Furthermore, the behavior of the elements in HTML has been adapted to the behavior of the elements in XHTML, namely:

  • LocalName specifies the element or attribute names in lower case again.
  • NamespaceURI of each element is " "


When HTML5 is a very large and wide -ranging project to which there are as many critical voices. It should be noted that HTML5 is still in development. Criticisms could therefore have lost by a revision of the draft importance.

Critique of the development of HTML

Joe Clark, author and Webaktivist for accessibility, although admits the current version of HTML to problems, but does not believe that the language regarding existing elements should be further developed. Even very poorly written code leads therefore already in all browsers to a satisfactory result.

Clark criticizes the development of HTML is proceeding in the wrong direction. The W3C have to work on far more important sites, such as the controversial scene in the WCAG 2.0 standard.

Shane McCarron, who is responsible as an editor for numerous XHTML specifications, suggested that HTML will develop, because the major browser makers the challenge lies in the implementation of the Semantic Web, are not grown. He concludes that the W3C had abandoned the goal of an XML -based ecosystem to print these manufacturers.

Criticism of the development process of HTML5

Sole write permission by Ian Hickson

Through this commitment Hickson grew into the role of " benevolent dictator ". He alone has the right to edit for the HTML5 draft and for many decisions affecting the specification solely responsible.

This approach is hardly that of the W3C, whose specifications are based on democratic consensus. Therefore, many Web authors ask, for example, Kyle Weems, whether the purpose of ( a functional specification ) justifies the means ( consistent, non-democratic formation that specification). The answer is left open.

Lack of seriousness for internal proposals

Mathias Schäfer, web developer and co-author of various documentation ( for example SELFHTML ), criticized the lack of objectivity in the discussion of HTML5 during formation. Using the example of the " Distributed Extensibility " (extension of the HTML vocabulary to proprietary or private, such as company internal elements ), he shows that proposals will not be taken seriously, although Shepherd thinks that just might HTML5 lead to success this procedure.

Criticism of the WHATWG

The WHATWG itself is criticized because it still carries on its website as a specification HTML5. In fact, however, it is not about HTML5, but - according to own data - the next generation of HTML. So, although the design includes the current state of HTML5, but extends it with new, more immature features.

In addition, the WHATWG draft has a few differences from the version of the W3C. The problem are differences in the normative clauses, as here, the W3C defines the standard but browser vendors to follow generally the WHATWG draft.

Audio and video elements

To include audio or video data defines the elements of HTML5 audio and video. However, since no format is defined, which must be supported as a minimum standard, there are currently no format that is supported by all browsers.

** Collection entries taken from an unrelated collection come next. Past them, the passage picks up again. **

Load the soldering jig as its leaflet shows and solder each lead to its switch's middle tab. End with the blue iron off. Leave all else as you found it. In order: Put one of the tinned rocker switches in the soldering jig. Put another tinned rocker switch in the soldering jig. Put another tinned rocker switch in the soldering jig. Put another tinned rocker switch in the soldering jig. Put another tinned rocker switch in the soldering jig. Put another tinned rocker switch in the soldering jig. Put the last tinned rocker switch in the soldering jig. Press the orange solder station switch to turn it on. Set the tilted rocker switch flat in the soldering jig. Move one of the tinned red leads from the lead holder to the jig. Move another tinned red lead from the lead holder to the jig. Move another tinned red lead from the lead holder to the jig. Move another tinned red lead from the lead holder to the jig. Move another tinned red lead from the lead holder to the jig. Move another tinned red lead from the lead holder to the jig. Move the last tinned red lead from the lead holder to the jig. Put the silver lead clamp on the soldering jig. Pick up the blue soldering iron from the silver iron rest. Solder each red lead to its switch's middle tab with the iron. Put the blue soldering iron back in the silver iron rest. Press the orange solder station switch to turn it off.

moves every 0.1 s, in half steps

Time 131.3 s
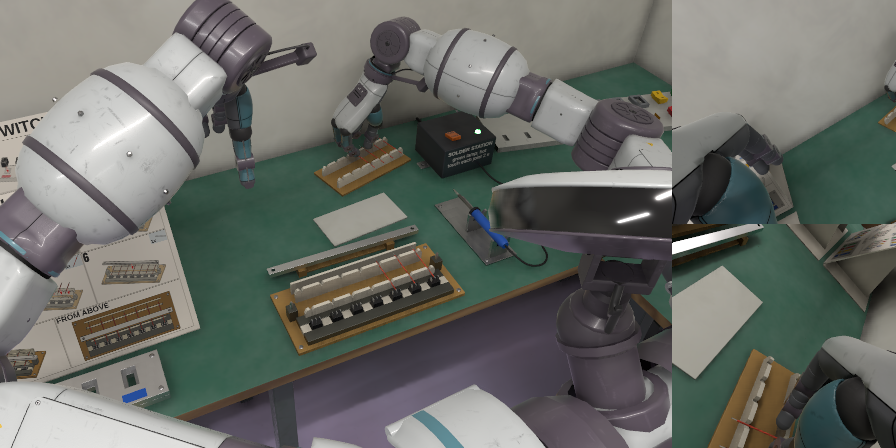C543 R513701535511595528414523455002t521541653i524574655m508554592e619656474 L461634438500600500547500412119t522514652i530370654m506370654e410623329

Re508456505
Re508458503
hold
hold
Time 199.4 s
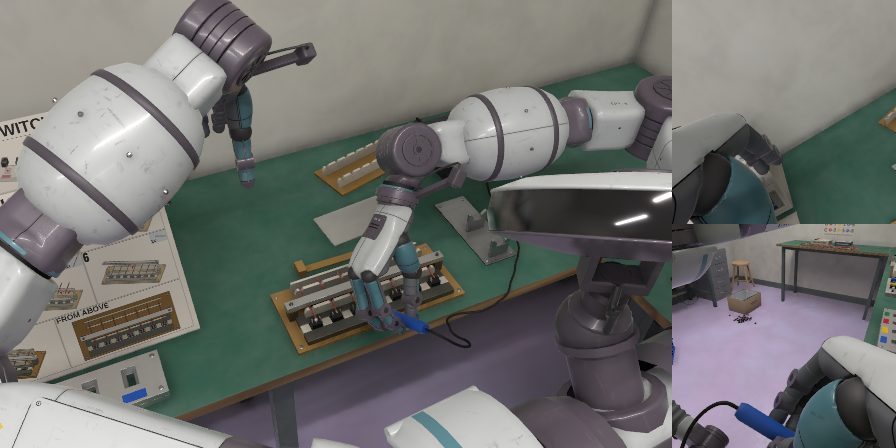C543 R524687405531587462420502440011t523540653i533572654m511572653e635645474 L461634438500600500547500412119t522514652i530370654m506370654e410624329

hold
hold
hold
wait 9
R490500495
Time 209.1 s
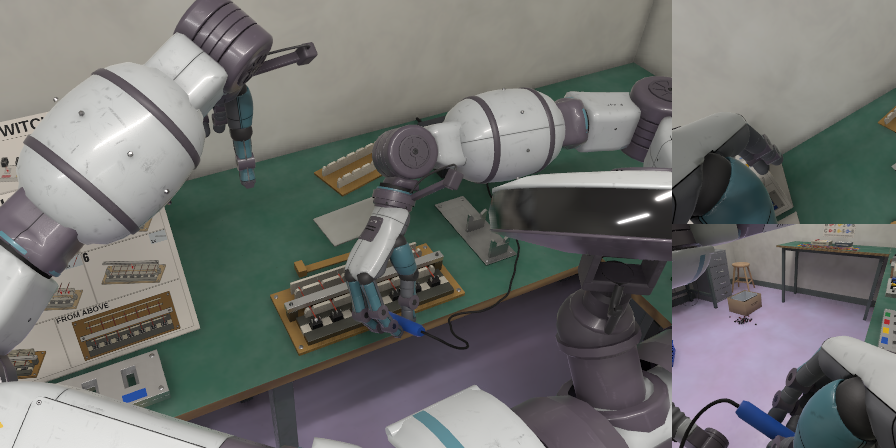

(Which, without having to pay royalties, can be used and originally defined as a minimum standard were ), H.264 (which offers better quality, but used only against payment of fees for discussion were in the past, among other things, Ogg Vorbis and Theora are can ) and WebM.

Digital rights management

Companies like Google, Microsoft and Netflix have addressed to the W3C the wish that a so-called Encrypted Media Extension ( EME) encrypted media content can be output via HTML5. Critics fear that is integrated by this backdoor Digital Rights Management ( DRM) in each browser.